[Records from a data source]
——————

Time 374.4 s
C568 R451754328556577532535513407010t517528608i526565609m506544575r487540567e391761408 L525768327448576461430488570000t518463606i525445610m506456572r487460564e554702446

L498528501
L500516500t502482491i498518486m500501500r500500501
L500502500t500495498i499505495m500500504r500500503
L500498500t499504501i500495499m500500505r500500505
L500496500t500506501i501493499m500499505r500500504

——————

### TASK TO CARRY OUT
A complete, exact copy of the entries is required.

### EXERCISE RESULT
Time 374.4 s
C568 R451754328556577532535513407010t517528608i526565609m506544575r487540567e391761408 L525768327448576461430488570000t518463606i525445610m506456572r487460564e554702446

L498528501
L500516500t502482491i498518486m500501500r500500501
L500502500t500495498i499505495m500500504r500500503
L500498500t499504501i500495499m500500505r500500505
L500496500t500506501i501493499m500499505r500500504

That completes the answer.